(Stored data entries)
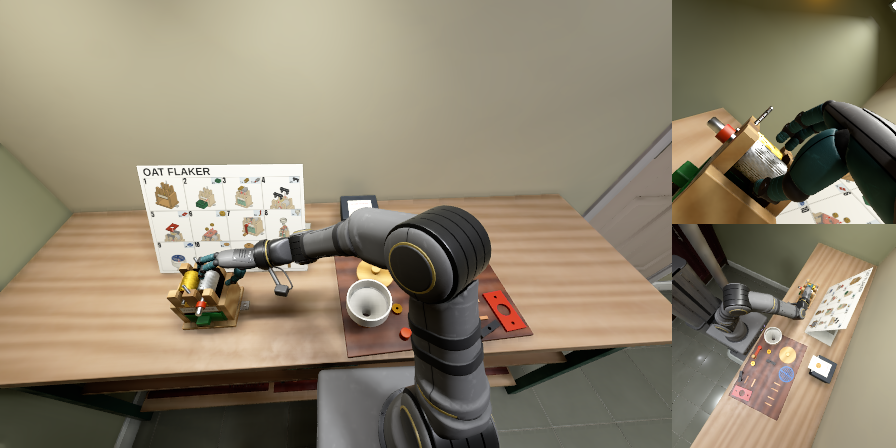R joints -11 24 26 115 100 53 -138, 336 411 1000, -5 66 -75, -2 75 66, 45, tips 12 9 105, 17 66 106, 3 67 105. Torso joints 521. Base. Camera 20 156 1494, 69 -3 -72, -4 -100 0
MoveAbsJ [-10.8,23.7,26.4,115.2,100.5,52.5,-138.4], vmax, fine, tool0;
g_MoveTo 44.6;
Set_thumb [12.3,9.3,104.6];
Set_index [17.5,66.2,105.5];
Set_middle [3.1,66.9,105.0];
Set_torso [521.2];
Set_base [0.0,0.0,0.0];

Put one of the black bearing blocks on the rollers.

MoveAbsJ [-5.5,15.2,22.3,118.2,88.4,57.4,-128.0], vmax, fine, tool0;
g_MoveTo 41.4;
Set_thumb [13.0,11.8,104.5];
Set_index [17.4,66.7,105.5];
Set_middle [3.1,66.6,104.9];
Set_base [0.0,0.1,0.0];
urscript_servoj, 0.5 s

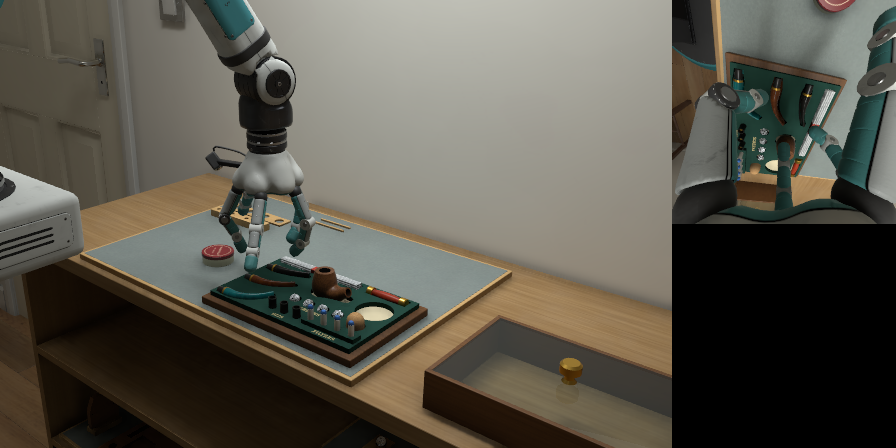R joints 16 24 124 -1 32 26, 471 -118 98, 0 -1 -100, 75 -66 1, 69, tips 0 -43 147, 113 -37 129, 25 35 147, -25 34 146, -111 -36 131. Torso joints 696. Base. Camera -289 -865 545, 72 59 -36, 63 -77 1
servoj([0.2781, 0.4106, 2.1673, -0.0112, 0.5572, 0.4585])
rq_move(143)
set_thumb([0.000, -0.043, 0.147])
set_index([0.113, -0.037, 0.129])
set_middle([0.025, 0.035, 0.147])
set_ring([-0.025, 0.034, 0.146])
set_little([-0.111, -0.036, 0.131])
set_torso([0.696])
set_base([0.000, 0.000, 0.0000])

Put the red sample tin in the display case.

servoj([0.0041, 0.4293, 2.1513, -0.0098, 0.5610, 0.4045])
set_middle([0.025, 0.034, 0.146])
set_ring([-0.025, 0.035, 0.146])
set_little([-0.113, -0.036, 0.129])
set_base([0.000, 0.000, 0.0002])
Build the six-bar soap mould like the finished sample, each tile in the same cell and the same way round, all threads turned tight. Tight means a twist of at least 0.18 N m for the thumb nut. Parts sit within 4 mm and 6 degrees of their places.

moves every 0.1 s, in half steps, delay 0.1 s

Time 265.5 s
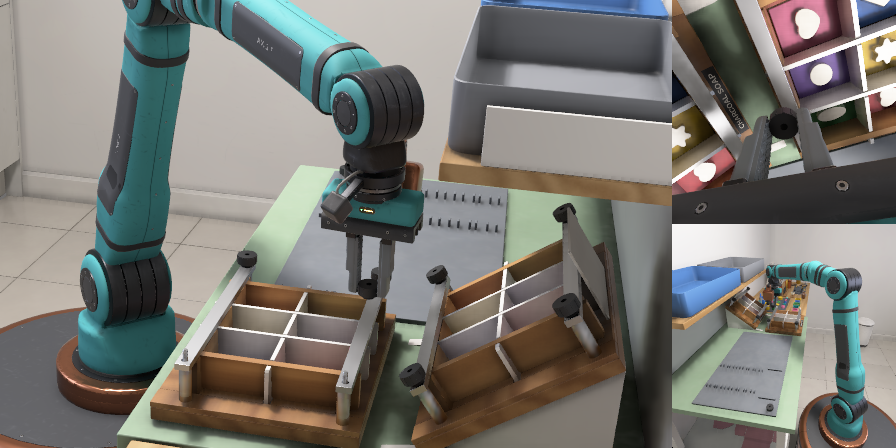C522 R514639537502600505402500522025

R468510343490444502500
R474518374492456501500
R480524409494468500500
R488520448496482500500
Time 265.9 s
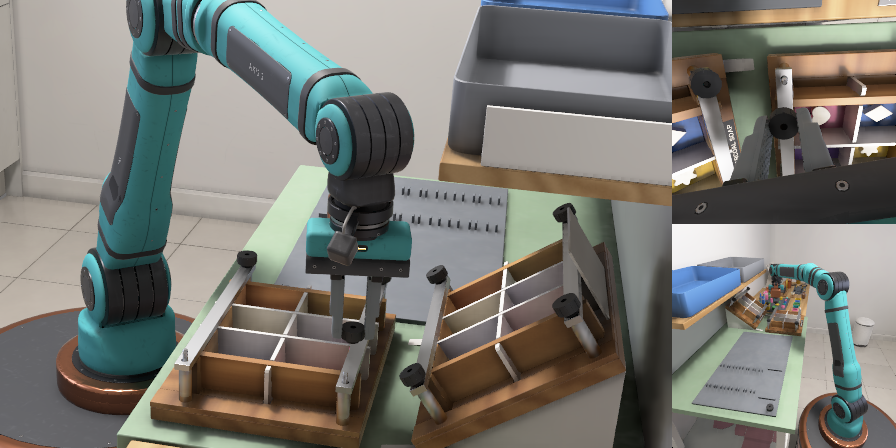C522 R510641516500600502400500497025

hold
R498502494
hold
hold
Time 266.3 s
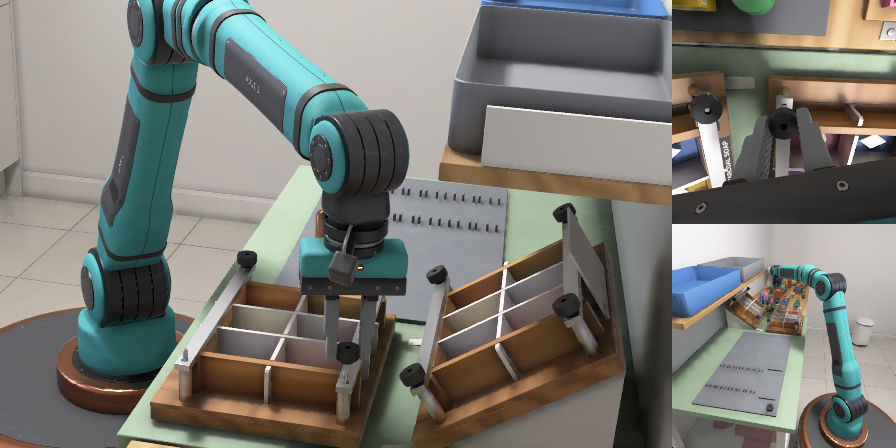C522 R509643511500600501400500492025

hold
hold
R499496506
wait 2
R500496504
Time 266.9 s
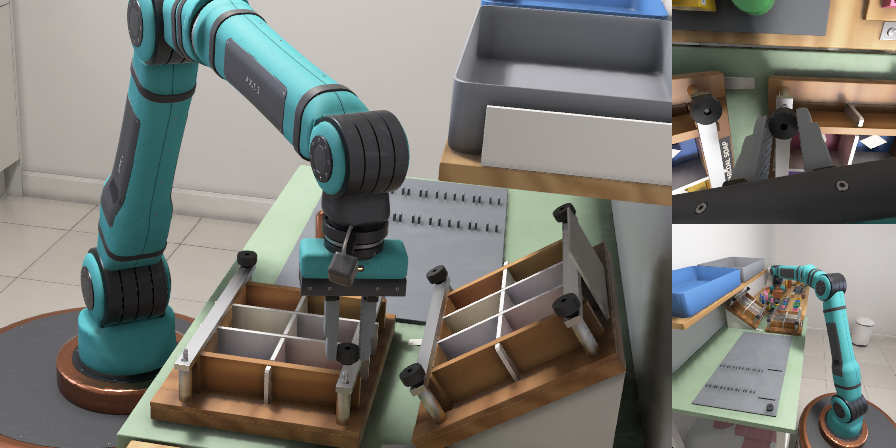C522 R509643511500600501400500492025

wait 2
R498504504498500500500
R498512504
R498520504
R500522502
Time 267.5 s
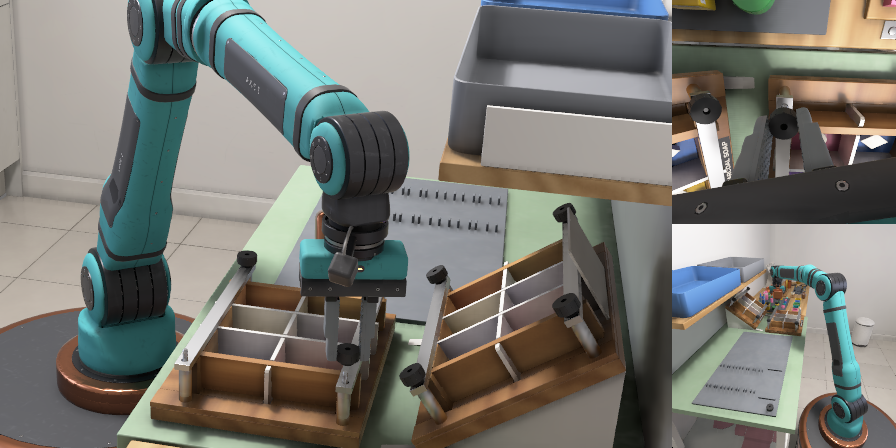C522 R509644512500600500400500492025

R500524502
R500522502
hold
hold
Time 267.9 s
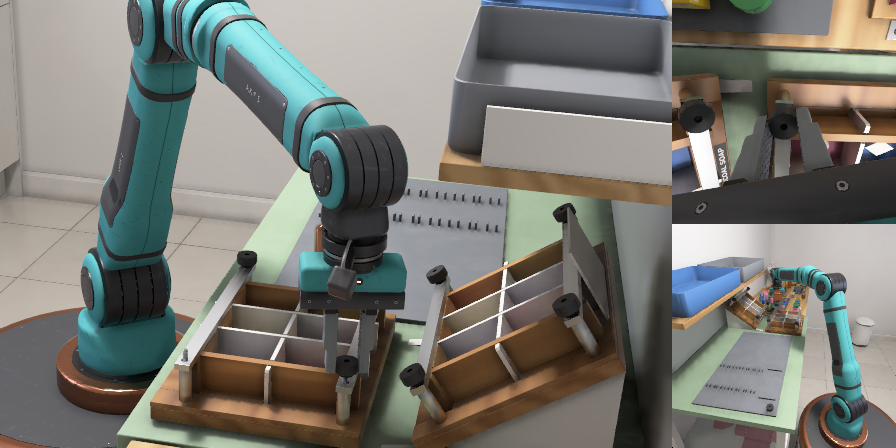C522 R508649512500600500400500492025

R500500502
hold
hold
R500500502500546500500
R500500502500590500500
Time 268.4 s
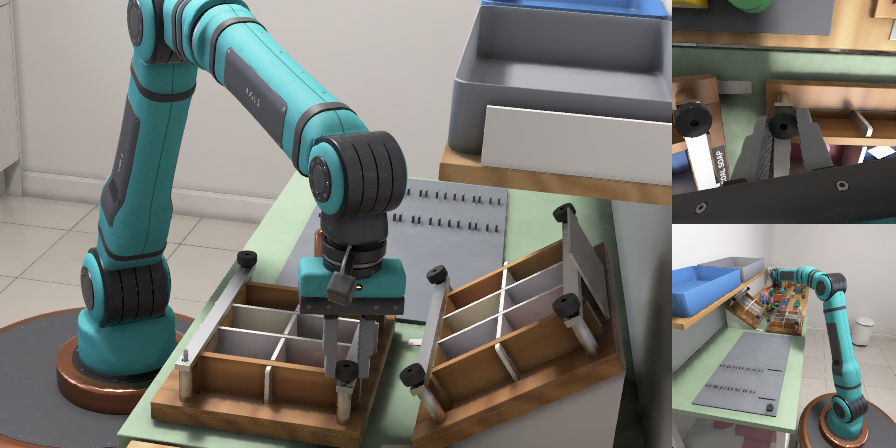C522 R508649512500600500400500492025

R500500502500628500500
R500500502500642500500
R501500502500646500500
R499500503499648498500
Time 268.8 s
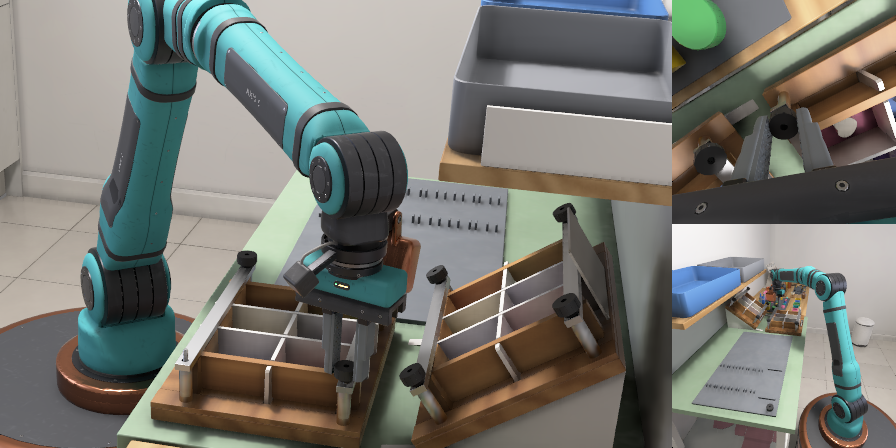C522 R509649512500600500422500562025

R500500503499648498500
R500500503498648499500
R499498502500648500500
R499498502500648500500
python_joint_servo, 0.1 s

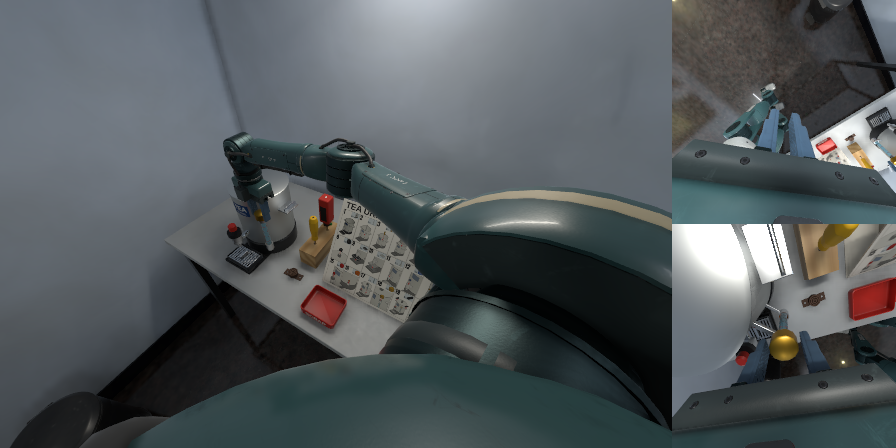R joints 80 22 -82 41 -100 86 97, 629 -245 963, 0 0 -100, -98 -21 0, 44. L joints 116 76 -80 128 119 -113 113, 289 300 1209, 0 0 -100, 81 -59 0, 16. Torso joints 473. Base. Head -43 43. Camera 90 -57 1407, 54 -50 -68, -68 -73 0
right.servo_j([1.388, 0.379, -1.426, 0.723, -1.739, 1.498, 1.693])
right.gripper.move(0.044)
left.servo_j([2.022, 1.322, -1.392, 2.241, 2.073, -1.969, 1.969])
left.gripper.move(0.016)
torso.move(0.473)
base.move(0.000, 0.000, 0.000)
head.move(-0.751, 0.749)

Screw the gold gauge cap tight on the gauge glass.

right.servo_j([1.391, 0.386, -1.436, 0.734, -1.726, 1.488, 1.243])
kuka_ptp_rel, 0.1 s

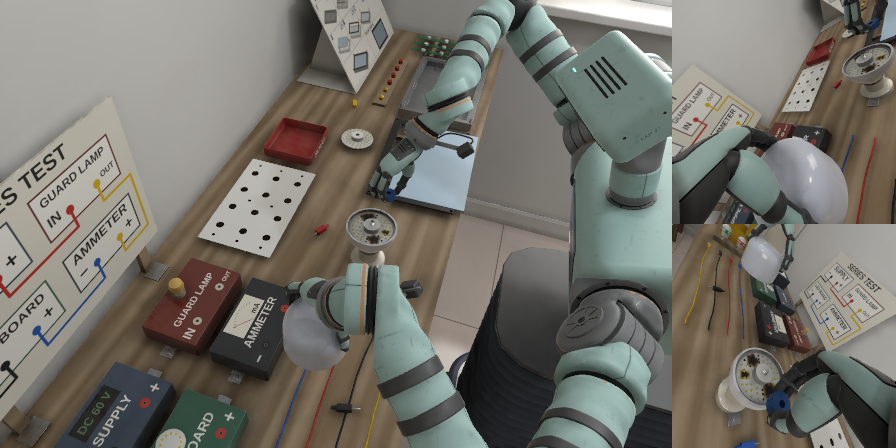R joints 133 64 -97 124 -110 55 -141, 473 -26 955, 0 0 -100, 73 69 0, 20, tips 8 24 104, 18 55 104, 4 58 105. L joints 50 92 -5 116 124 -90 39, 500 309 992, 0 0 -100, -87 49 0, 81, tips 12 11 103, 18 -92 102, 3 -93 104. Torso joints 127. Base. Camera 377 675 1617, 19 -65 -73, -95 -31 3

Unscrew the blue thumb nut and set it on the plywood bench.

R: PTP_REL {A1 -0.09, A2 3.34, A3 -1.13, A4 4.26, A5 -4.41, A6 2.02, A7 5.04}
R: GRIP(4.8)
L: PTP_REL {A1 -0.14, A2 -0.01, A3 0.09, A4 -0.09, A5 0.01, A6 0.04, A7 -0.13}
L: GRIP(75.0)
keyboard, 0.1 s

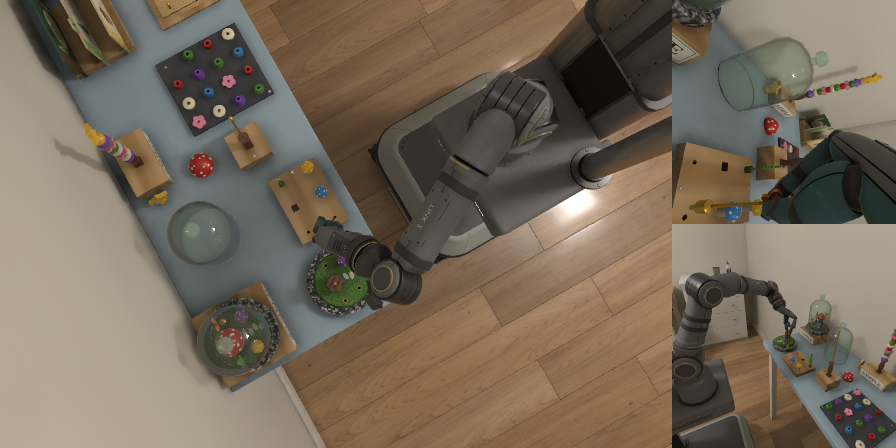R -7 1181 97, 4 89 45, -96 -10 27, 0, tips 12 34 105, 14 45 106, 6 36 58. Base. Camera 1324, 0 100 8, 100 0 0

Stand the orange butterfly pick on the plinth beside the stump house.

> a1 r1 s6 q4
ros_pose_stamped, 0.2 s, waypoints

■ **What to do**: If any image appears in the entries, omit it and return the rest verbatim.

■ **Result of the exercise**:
R joints -11 24 26 115 100 53 -138, 336 411 1000, -5 66 -75, -2 75 66, 45, tips 12 9 105, 17 66 106, 3 67 105. Torso joints 521. Base. Camera 20 156 1494, 69 -3 -72, -4 -100 0
MoveAbsJ [-10.8,23.7,26.4,115.2,100.5,52.5,-138.4], vmax, fine, tool0;
g_MoveTo 44.6;
Set_thumb [12.3,9.3,104.6];
Set_index [17.5,66.2,105.5];
Set_middle [3.1,66.9,105.0];
Set_torso [521.2];
Set_base [0.0,0.0,0.0];

Put one of the black bearing blocks on the rollers.

MoveAbsJ [-5.5,15.2,22.3,118.2,88.4,57.4,-128.0], vmax, fine, tool0;
g_MoveTo 41.4;
Set_thumb [13.0,11.8,104.5];
Set_index [17.4,66.7,105.5];
Set_middle [3.1,66.6,104.9];
Set_base [0.0,0.1,0.0];
urscript_servoj, 0.5 s

R joints 16 24 124 -1 32 26, 471 -118 98, 0 -1 -100, 75 -66 1, 69, tips 0 -43 147, 113 -37 129, 25 35 147, -25 34 146, -111 -36 131. Torso joints 696. Base. Camera -289 -865 545, 72 59 -36, 63 -77 1
servoj([0.2781, 0.4106, 2.1673, -0.0112, 0.5572, 0.4585])
rq_move(143)
set_thumb([0.000, -0.043, 0.147])
set_index([0.113, -0.037, 0.129])
set_middle([0.025, 0.035, 0.147])
set_ring([-0.025, 0.034, 0.146])
set_little([-0.111, -0.036, 0.131])
set_torso([0.696])
set_base([0.000, 0.000, 0.0000])

Put the red sample tin in the display case.

servoj([0.0041, 0.4293, 2.1513, -0.0098, 0.5610, 0.4045])
set_middle([0.025, 0.034, 0.146])
set_ring([-0.025, 0.035, 0.146])
set_little([-0.113, -0.036, 0.129])
set_base([0.000, 0.000, 0.0002])
Build the six-bar soap mould like the finished sample, each tile in the same cell and the same way round, all threads turned tight. Tight means a twist of at least 0.18 N m for the thumb nut. Parts sit within 4 mm and 6 degrees of their places.

moves every 0.1 s, in half steps, delay 0.1 s

Time 265.5 s
C522 R514639537502600505402500522025

R468510343490444502500
R474518374492456501500
R480524409494468500500
R488520448496482500500
Time 265.9 s
C522 R510641516500600502400500497025

hold
R498502494
hold
hold
Time 266.3 s
C522 R509643511500600501400500492025

hold
hold
R499496506
wait 2
R500496504
Time 266.9 s
C522 R509643511500600501400500492025

wait 2
R498504504498500500500
R498512504
R498520504
R500522502
Time 267.5 s
C522 R509644512500600500400500492025

R500524502
R500522502
hold
hold
Time 267.9 s
C522 R508649512500600500400500492025

R500500502
hold
hold
R500500502500546500500
R500500502500590500500
Time 268.4 s
C522 R508649512500600500400500492025

R500500502500628500500
R500500502500642500500
R501500502500646500500
R499500503499648498500
Time 268.8 s
C522 R509649512500600500422500562025

R500500503499648498500
R500500503498648499500
R499498502500648500500
R499498502500648500500
python_joint_servo, 0.1 s

R joints 80 22 -82 41 -100 86 97, 629 -245 963, 0 0 -100, -98 -21 0, 44. L joints 116 76 -80 128 119 -113 113, 289 300 1209, 0 0 -100, 81 -59 0, 16. Torso joints 473. Base. Head -43 43. Camera 90 -57 1407, 54 -50 -68, -68 -73 0
right.servo_j([1.388, 0.379, -1.426, 0.723, -1.739, 1.498, 1.693])
right.gripper.move(0.044)
left.servo_j([2.022, 1.322, -1.392, 2.241, 2.073, -1.969, 1.969])
left.gripper.move(0.016)
torso.move(0.473)
base.move(0.000, 0.000, 0.000)
head.move(-0.751, 0.749)

Screw the gold gauge cap tight on the gauge glass.

right.servo_j([1.391, 0.386, -1.436, 0.734, -1.726, 1.488, 1.243])
kuka_ptp_rel, 0.1 s

R joints 133 64 -97 124 -110 55 -141, 473 -26 955, 0 0 -100, 73 69 0, 20, tips 8 24 104, 18 55 104, 4 58 105. L joints 50 92 -5 116 124 -90 39, 500 309 992, 0 0 -100, -87 49 0, 81, tips 12 11 103, 18 -92 102, 3 -93 104. Torso joints 127. Base. Camera 377 675 1617, 19 -65 -73, -95 -31 3

Unscrew the blue thumb nut and set it on the plywood bench.

R: PTP_REL {A1 -0.09, A2 3.34, A3 -1.13, A4 4.26, A5 -4.41, A6 2.02, A7 5.04}
R: GRIP(4.8)
L: PTP_REL {A1 -0.14, A2 -0.01, A3 0.09, A4 -0.09, A5 0.01, A6 0.04, A7 -0.13}
L: GRIP(75.0)
keyboard, 0.1 s

R -7 1181 97, 4 89 45, -96 -10 27, 0, tips 12 34 105, 14 45 106, 6 36 58. Base. Camera 1324, 0 100 8, 100 0 0

Stand the orange butterfly pick on the plinth beside the stump house.

> a1 r1 s6 q4
ros_pose_stamped, 0.2 s, waypoints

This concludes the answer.